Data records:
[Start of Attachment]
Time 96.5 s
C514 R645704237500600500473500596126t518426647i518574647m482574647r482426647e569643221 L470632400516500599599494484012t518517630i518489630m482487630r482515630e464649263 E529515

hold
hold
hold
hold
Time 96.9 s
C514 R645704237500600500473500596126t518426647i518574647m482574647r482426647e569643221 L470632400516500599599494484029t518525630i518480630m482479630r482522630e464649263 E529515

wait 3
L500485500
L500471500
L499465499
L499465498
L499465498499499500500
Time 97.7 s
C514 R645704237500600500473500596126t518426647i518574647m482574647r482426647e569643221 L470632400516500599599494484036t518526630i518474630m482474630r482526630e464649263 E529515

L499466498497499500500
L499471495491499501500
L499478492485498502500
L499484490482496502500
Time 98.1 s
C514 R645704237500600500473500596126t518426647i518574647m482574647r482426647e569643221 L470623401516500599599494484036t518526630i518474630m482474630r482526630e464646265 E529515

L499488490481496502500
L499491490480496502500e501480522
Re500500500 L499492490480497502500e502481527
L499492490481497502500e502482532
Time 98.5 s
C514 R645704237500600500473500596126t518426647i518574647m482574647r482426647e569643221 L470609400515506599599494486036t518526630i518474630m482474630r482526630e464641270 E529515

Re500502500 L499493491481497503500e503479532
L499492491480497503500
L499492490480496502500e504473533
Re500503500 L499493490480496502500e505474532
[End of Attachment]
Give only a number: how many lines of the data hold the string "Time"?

5